Target-guided open-domain conversation aims to proactively and naturally guide a dialogue agent or human to achieve specific goals, topics or keywords during open-ended conversations. Existing methods mainly rely on single-turn datadriven learning and simple target-guided strategy without considering semantic or factual knowledge relations among candidate topics/keywords. This results in poor transition smoothness and low success rate.
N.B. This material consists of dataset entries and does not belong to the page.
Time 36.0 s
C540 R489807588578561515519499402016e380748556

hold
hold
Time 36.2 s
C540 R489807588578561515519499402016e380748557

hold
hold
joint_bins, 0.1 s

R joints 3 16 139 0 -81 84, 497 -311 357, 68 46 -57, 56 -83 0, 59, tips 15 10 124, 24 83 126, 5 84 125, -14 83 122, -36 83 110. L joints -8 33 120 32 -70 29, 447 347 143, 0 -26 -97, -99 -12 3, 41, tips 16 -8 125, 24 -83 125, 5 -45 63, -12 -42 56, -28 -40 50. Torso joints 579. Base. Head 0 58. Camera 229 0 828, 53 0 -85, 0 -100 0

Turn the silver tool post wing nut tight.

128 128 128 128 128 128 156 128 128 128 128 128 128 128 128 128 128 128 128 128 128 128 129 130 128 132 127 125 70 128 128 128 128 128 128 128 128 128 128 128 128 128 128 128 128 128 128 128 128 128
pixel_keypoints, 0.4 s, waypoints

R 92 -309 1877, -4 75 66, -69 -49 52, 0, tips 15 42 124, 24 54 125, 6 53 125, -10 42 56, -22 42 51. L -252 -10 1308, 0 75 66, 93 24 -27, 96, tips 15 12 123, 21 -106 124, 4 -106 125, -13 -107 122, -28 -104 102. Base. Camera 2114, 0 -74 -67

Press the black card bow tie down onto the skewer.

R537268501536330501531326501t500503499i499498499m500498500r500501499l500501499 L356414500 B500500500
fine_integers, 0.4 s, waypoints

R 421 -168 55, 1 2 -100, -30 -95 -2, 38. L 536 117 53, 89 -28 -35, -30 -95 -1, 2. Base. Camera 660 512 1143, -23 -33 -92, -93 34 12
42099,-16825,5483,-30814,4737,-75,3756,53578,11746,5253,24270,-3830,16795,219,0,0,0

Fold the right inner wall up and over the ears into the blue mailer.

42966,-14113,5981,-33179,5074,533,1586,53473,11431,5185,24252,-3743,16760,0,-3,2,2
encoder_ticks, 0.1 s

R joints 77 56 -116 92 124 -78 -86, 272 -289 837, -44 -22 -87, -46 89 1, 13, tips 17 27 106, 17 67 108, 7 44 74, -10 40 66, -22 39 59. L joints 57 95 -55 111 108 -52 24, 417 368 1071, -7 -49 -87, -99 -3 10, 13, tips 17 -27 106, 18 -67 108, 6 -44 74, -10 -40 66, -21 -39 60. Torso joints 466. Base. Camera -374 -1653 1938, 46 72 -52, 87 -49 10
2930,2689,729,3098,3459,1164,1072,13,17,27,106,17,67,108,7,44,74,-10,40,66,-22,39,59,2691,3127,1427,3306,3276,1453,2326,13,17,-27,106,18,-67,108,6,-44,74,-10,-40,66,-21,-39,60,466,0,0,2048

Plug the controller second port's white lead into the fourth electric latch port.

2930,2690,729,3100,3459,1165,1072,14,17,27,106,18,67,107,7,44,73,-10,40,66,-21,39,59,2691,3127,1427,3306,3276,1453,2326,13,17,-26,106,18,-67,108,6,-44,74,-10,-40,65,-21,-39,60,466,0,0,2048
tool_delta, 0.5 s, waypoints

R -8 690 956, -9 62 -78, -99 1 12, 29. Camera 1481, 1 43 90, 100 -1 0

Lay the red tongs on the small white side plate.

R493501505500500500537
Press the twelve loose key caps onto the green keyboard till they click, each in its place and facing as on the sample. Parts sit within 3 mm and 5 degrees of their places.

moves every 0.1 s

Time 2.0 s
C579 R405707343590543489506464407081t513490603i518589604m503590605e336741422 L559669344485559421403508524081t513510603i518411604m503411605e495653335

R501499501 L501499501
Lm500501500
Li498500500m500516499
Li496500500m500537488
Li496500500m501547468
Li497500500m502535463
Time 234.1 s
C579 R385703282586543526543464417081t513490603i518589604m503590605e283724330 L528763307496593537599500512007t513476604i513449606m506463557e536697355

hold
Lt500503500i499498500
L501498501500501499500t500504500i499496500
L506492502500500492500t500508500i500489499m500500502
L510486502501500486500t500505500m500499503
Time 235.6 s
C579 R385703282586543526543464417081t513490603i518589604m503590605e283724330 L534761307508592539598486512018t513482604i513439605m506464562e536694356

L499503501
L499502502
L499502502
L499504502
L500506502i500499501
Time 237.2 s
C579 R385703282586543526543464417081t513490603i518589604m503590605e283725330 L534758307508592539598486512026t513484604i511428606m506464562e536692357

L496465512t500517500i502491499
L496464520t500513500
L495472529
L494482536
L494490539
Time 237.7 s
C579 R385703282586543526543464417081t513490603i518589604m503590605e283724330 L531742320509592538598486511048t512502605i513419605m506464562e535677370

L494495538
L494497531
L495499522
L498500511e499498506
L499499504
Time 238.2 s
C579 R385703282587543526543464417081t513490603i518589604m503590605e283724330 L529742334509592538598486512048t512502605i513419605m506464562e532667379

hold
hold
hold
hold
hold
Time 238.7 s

In this work, we adopt a structured approach that controls the intended content of system responses by introducing coarse-grained keywords, attains smooth conversation transition through turn-level supervised learning and knowledge relations between candidate keywords, and drives an conversation towards an specified target with discourse-level guiding strategy. Specially, we propose a novel dynamic knowledge routing network (DKRN) which considers semantic knowledge relations among candidate keywords for accurate next topic prediction of next discourse. With the help of more accurate keyword prediction, our keyword-augmented response retrieval module can achieve better retrieval performance and more meaningful conversations. Besides, we also propose a novel dual discourse-level target-guided strategy to guide conversations to reach their goals smoothly with higher success rate. Furthermore, to push the research boundary of target-guided open-domain conversation to match real-world scenarios better, we introduce a new large-scale Chinese target-guided open-domain conversation dataset (more than 900K conversations) crawled from Sina Weibo. Quantitative and human evaluations show our method can produce meaningful and effective target-guided conversations, significantly improving over other state-of-the-art methods by more than 20% in success rate and more than 0.6 in average smoothness score.